Step 1: measure before you cut
- Install Goldilocks or KRR (Kubernetes Resource Recommender) on a non-disruptive schedule.
- Capture two full weeks of usage including a peak business event if you have one.
- Use p95 of usage as the request target, plus a 20 percent safety margin.
- Use p99 plus a generous margin as the limit — but only on workloads that can tolerate it.
The first pass on this cluster cut requests by 38 percent on average. We did not touch limits in the first pass — that comes later, after we know the workloads survive in production.
Step 2: replace fixed node groups with Karpenter
Fixed node groups are the largest source of waste in production clusters. They scale slowly, force you into a single instance type, and bin-pack badly. Karpenter (now also available on AKS as Karpenter for AKS) provisions nodes that fit the actual pending pods, picks the cheapest instance that satisfies the constraints, and consolidates aggressively when load drops. On this cluster, switching to Karpenter cut compute spend by an additional 28 percent before any other optimisation.

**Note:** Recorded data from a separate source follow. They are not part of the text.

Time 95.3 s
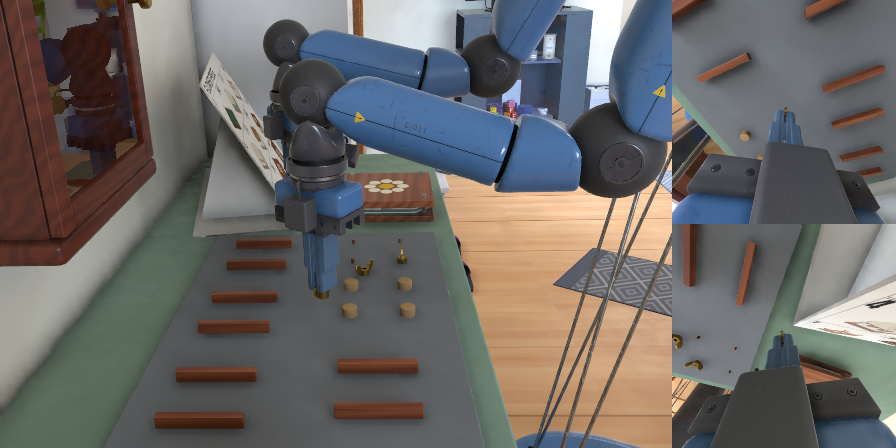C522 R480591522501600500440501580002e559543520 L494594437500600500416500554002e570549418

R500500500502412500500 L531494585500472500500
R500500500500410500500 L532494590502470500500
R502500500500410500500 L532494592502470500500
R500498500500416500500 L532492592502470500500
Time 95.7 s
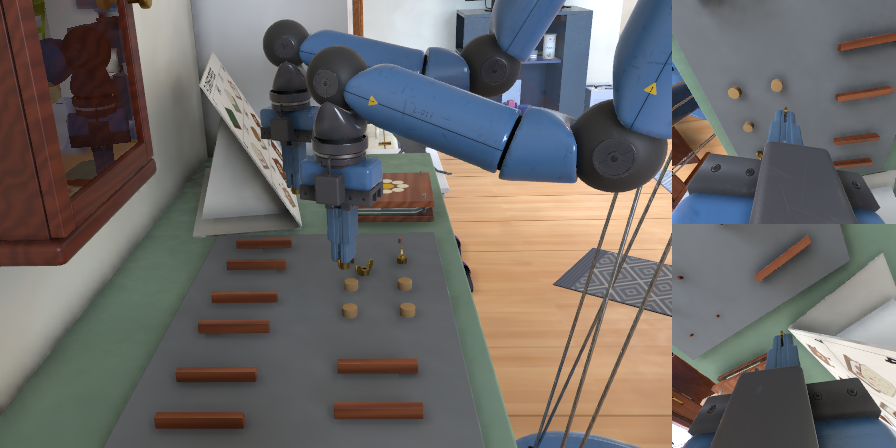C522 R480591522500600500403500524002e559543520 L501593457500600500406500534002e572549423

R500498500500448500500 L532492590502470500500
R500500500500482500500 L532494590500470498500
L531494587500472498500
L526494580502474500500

apiVersion: karpenter.sh/v1
kind: NodePool
metadata: { name: default }
spec:
template:
spec:
requirements:
- key: kubernetes.io/arch
operator: In
values: ["amd64", "arm64"]
- key: karpenter.k8s.aws/instance-category
operator: In
values: ["c", "m", "r"]
- key: karpenter.k8s.aws/instance-generation
operator: Gt
values: ["5"]
- key: karpenter.sh/capacity-type
operator: In
values: ["spot", "on-demand"]
nodeClassRef:
group: karpenter.k8s.aws
kind: EC2NodeClass
name: default
disruption:
consolidationPolicy: WhenEmptyOrUnderutilized
consolidateAfter: 30s
limits:
cpu: "2000"Step 3: spot instances for stateless workloads
Spot is 60 to 80 percent cheaper than on-demand and almost always under-used. The blockers are real but solvable: 2-minute interruption notice, regional capacity variability, and the fear of cascade failures. The safety net we ship by default is a topology spread plus a PodDisruptionBudget that guarantees a minimum number of pods on on-demand. Karpenter handles the fall-back automatically.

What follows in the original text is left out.